É o seguinte: eu não fui ao médico especialmente para saber disso, as coisas aconteceram espontaneamente, assim como o desabafo da minha tia. No ano de 1999, tive um problema na região abdominal e o médico pediu um exame de ultra-som, porque ele não sabia se era no baço, no pâncreas etc… Fui fazer o tal exame e lá pelas tantas o rapaz que estava fazendo o exame exclamou para a enfermeira que estava ajudando, "olha o útero dela aqui!" Eu achei engraçado e comecei a rir pensando que ele estava brincando comigo, mas percebi que a expressão deles não era de brincadeira. Isso passou e eu nunca mais pensei no assunto. No ano passado fiz alguns meses de terapia freudiana com a Teresa Rocha Leite Haudenschild, que estava a fim de fazer um estudo comigo. Um dia depois da análise, ela me perguntou se eu já tinha feito algum exame para saber se eu tinha útero. Aquilo me deixou boquiaberta e mais uma vez pensei que estava brincando comigo, mas não. Ela me disse que não conseguia me classificar como travesti, nem como transexual e que muitos intersexos possuíam útero. Então eu liguei uma coisa com a outra e cheguei a conclusão de que eu tenho útero. Nossa, cada vez que eu conto isso me sinto muito estranha.
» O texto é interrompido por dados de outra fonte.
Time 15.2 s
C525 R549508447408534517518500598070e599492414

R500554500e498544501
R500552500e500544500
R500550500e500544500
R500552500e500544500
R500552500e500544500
O que achou de ter se descoberto intersexo? Acha que foi uma descoberta tardia? Acha que teria feito diferença na sua vida descobrir esse "segredo familiar" antes? Quais?
Como disse na matéria da DOM, me descobrir intersexo na prática nada mudou. Apenas fiquei feliz em saber que não somos apenas homens e mulheres no mundo. E assim como na diversidade vegetal e animal nós humanos também produzimos seres andróginos e hermafroditas. O que me preocupa é que a medicina esconde isso das pessoas e se por acaso essa pessoa tiver um problema em algum órgão "ignorado" do seu corpo não vai poder tratar. Entendeu a gravidade da coisa?
No trailer do filme "Meu amigo Claudia" você fala sobre ser homem e mulher ao mesmo tempo. Na reportagem, sobre androginia e sensação de ser dois. A intersexualidade vai estar no filme?
No filme eu falo de tudo e, com certeza, essa questão será abordada.